The doors swing open across the years.
For someone who has no ancestral home,
who doesn't have
the long shadow of the past
to ruffle his hair,
homecoming gets distorted.
Time squints, space wobbles
and the visit, encoded as it is,
remains undeciphered.
2
It is cold,
the windows are frost-smudged.
Counsel yourself, there's no one
else to do it.
Let hieroglyphs
remain dented where they are.
Let wind erode them, or time -
they are warp and weft of all erosion.
Come out of the house and write
(not hieroglyphs this time!)
It is cold.
Frost has smudged the windows.
Your hair is grey as hoarfrost.
3
A rundown house,
is a desolation.
A rundown house
perched on a live memory,
with me alone conversing with both
is a double desolation.
Twenty years ago when I took a look around
It wasn't there.
Someone now tells me at a reunion
the house is standing,
only new streets
interlock around it.
It's still there!

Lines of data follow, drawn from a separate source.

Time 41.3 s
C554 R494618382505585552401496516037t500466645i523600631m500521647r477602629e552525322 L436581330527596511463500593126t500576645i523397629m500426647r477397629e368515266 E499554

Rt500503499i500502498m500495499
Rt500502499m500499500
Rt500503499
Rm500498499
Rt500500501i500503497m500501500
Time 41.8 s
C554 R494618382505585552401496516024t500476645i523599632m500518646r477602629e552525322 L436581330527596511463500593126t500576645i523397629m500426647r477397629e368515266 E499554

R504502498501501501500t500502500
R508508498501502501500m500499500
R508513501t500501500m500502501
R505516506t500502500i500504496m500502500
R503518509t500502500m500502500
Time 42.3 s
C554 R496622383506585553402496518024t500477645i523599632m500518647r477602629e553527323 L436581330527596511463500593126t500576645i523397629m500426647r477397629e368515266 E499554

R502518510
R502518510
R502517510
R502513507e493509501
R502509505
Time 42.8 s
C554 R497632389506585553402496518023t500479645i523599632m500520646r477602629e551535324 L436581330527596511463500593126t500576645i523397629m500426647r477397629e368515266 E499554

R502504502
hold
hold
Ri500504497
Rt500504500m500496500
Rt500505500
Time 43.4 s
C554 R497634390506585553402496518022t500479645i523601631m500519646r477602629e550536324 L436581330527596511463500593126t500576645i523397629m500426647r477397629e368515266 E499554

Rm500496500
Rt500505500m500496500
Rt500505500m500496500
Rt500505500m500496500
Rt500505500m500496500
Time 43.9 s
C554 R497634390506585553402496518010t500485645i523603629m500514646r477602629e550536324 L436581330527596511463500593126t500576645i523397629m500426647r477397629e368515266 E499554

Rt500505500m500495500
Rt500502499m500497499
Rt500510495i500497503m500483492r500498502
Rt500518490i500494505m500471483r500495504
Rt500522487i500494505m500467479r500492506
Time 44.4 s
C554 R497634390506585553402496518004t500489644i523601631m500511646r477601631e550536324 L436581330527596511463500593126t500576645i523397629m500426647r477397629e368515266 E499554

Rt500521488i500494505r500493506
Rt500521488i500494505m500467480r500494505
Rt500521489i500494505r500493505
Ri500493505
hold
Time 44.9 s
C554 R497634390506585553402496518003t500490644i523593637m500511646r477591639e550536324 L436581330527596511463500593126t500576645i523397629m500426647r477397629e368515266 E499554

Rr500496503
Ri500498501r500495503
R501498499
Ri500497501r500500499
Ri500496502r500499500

That's nice,
one desolation gets sloughed off
.
4
It's only when reality slips by
like a sliding panel
that you realize
that the marvellous in the everyday real
has passed you by.
5
Seated on the hull of your boat
you lurch and tilt.
The horizon is the forest,
darkening leaf on darkening sky.
Slot your time properly
in the right caves.
The sea is the present
The forest is the future.
Speech is present tense
Echo is the future.
If you are talking of echoes
you are talking of walls.
If you talk of water echo
you are discussing womb walls -
odd territory,
come out of it.
Unsure on land
you take to the sea.
The skyline is a forest
Fern-dark, shadow-dark
graveled with white coral grit.
6
Whatever evil he suffered, he forgot
said Milosz in one of his poems.
Now that's a scrap of myth, isn't it?
And it is one thing to forgive
and another to forget.
I tried to put things behind me,
in the backyards of memory-clutter,
and went back to my flirtations with altitudes,
touched the Karakorams at Siachen,
touched - Hindi has such a lovely word for it, ‘sparsh' -
Nubra, the garden of the North
and slept in a tent at Tsomoriri -
the rocks brown, the lake blue;
I got hold of a scrap of a myth here
(at 15000 feet it's a good scrap to grab).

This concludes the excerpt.